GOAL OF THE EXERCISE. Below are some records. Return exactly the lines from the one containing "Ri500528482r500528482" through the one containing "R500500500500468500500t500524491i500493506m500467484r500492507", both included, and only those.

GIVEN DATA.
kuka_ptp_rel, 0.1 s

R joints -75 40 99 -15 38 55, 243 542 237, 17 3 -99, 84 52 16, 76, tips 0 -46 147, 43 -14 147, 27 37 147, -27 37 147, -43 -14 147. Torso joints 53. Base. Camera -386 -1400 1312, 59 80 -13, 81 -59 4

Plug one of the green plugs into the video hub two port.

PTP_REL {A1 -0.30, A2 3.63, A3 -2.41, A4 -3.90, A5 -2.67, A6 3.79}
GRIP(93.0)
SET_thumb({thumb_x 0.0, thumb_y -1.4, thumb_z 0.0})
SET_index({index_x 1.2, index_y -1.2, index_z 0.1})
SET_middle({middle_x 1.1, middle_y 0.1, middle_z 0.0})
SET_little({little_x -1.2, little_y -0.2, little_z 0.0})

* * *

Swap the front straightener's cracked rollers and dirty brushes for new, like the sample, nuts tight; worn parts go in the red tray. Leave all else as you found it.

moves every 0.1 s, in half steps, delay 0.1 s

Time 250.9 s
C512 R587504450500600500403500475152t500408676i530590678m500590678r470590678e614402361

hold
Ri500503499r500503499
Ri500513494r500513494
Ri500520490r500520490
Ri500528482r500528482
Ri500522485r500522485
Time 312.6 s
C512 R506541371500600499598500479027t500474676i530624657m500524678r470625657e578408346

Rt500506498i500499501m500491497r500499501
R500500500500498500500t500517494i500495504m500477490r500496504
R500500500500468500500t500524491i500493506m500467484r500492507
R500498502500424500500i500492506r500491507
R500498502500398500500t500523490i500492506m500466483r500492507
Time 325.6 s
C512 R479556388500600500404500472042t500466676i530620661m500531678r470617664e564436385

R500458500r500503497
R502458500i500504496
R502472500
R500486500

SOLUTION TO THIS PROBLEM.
Ri500528482r500528482
Ri500522485r500522485
Time 312.6 s
C512 R506541371500600499598500479027t500474676i530624657m500524678r470625657e578408346

Rt500506498i500499501m500491497r500499501
R500500500500498500500t500517494i500495504m500477490r500496504
R500500500500468500500t500524491i500493506m500467484r500492507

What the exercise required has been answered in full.